Слова, доносящиеся из радиоприемника, походили на набор звуков, но в отличие от стихов, что сочиняли в начале двадцатого века поэты, звуки эти не были даже красивыми, слух не ласкали, впрочем, и не сильно раздражали его, потому что уши переставали воспринимать их, как они не замечают шум ветра, запутавшегося в листве.
— Лед на озере совсем тонкий, — сказал Рамазан.
— Ты хочешь сказать, что самолет провалится?
— Провалится, — сказал Рамазан, — но не сейчас. Сейчас и завтра и еще несколько дней он будет крепким, а вот через неделю провалится.
— Значит, в нашем распоряжении неделя.
— Нет. Поменьше. Гораздо меньше. Но ты не беспокойся. В обозримом будущем для тебя все хорошо.
— В обозримом — это как?
— Мне тяжело заглядывать вперед намного. Но на пару-тройку дней я могу. Я знаю, что ты задумал сделать с ним, — Рамазан кивнул на оператора, — у тебя все получится.
— А вот с этим? — Алазаев кивнул на репортера.
— Так далеко я посмотреть не могу. Там все покрыто мраком, но он рассеется. Я не знаю, когда… я знаю, что ты сделаешь сейчас.
— Что?
— Выключишь телевизор. Новости давно уже кончились. Ты все проглядел.
— Там было что-то интересное?
— Я не знаю, что тебе интересно.
— Я и сам не знаю…
Обстановка настраивала на философский ход мыслей. Они погружались куда-то в запредельные дали, уносились прочь от Истабана — туда, где нет ни федералов, ни сепаратистов, оказывались в теплом мире, уютном, как кровать, согретая человеческим телом.
Душа начинала отрываться от тела, точно превращалась в воздушный шарик, наполненный гелием или горячим воздухом. Он стремится взобраться на небеса. Его удерживает только ниточка, которой он привязан к слишком тяжелой для него гондоле. Будь она чуть полегче, он бы и ее унес в небеса. Ниточка может порваться и тогда…
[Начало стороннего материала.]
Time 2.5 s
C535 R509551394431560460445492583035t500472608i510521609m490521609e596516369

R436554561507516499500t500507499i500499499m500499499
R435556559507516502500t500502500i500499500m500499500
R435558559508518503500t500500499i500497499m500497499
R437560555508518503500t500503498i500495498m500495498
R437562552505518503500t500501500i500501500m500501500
Мир расплывался, терял четкость, таял. Ниточка так натянулась, что начала звенеть как струна или как тетива…
Вдруг все прошло.
Лавка под репортером, который решил сменить положение, заскрипела. Звук этот вторгся в видения, разрушил их, как удар кувалды, который обрушивается на прекрасный хрустальный кубок, в одно мгновение превращая его в пыль. Алазаев вздрогнул. Он упал с небес прямо в грязь, расплескав ее вокруг, измазался, как свинья, сам и еще измазал Рамазана. Тот тихо застонал, точно не мог сдержать мучившую его вот уже не первый час боль. Не очень сильную, — в принципе, ее можно терпеть, но не затихающую, так что терпеть становится невыносимо.
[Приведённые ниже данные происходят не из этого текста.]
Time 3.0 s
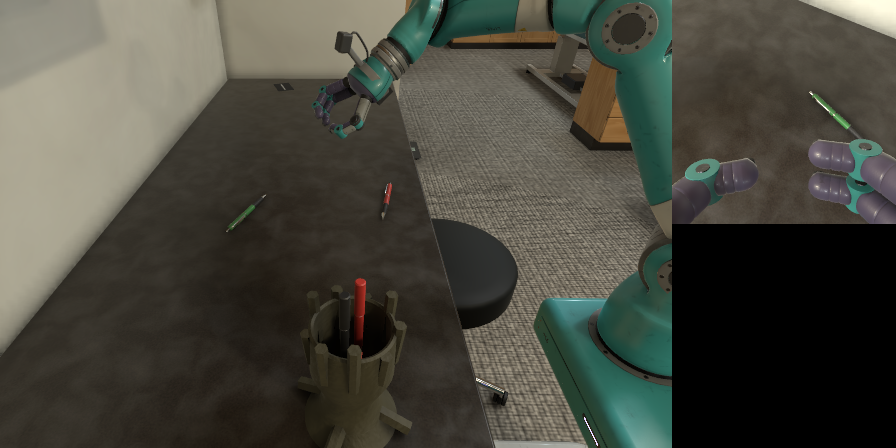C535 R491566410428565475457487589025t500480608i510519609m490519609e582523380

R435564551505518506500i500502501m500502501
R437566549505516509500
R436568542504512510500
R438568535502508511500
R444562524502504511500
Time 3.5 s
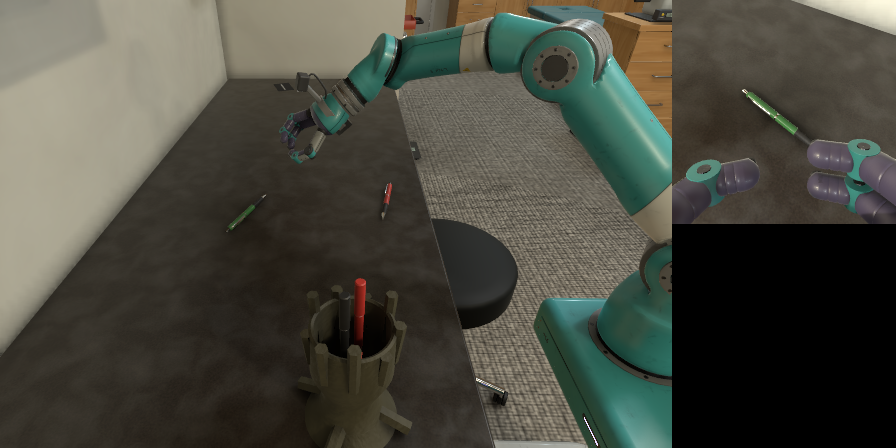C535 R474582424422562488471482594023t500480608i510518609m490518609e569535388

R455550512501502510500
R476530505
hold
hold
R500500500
Оцепенение прошло, хотя глаза Алазаева еще несколько мгновений глядели на этот мир с таким выражением, будто не могут осознать, где они находятся, а сообщение между глазами и теми участками мозга, что обрабатывают визуальную информацию, сильно затруднено из-за возникших на магистралях пробках. Так бывает, когда переход между сном и явью происходит столь плавно, что, открыв глаза, ты еще видишь призраков и думаешь, что сон продолжается. Хороши призраки — Рамазан, репортер, оператор, спящие боевики. Малика нет. Где он? О, лучше опять закрыть глаза, погрузиться в сон, где этих призраков может не оказаться.
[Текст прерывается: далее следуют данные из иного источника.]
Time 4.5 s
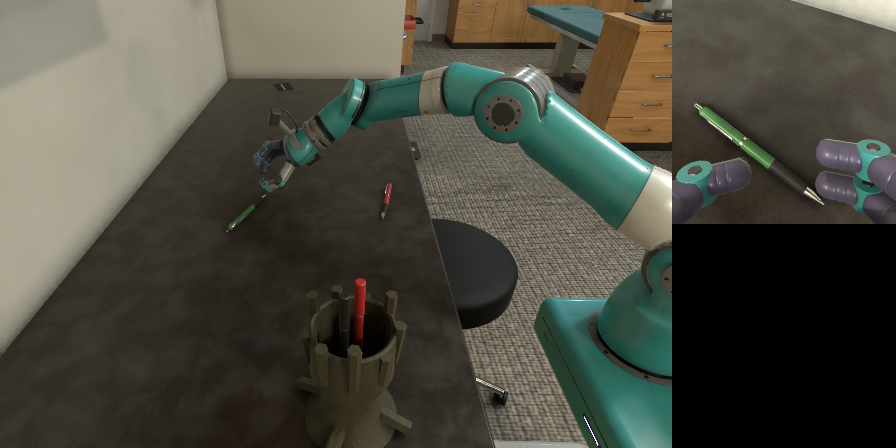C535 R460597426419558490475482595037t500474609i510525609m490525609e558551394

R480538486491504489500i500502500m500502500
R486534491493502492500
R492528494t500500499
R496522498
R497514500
Алазаев протер глаза, но скорее ему потребовалось прочистить уши. Он замотал головой, как только что искупавшаяся, вылезшая из воды собака, которая теперь отряхивается, брызгаясь водой, как маленькая тучка, спустившаяся на землю. Как только она избавится от переполнившей ее воды, то вновь поднимется на небеса.
Рамазан опять превратился в живую статую. Если его выкрасить в золотой цвет, то можно продать в какой-нибудь буддийский храм. Рамазан так неподвижен, что никто не догадается, что это живой человек, и покупатели будут дивиться, как же скульптору так искусно удалось передать человеческие черты, начнут спрашивать имя этого гениального автора, а Алазаев ничего не сможет ответить, потому что он не знал имен ни отца, ни матери Рамазана. Придется что-нибудь наврать. Без краски его примешь за восковую фигуру. Но посетителям музеев, подобных музею мадам Тюссо, вряд ли интересны истабанские сепаратисты. Им подавай знаменитостей типа Моники Левински или Билла Клинтона, застигнутых в Овальном зале Белого дома за решением важных государственных задач. Зачем им Рамазан? Разве что кунсткамера могла заинтересоваться им.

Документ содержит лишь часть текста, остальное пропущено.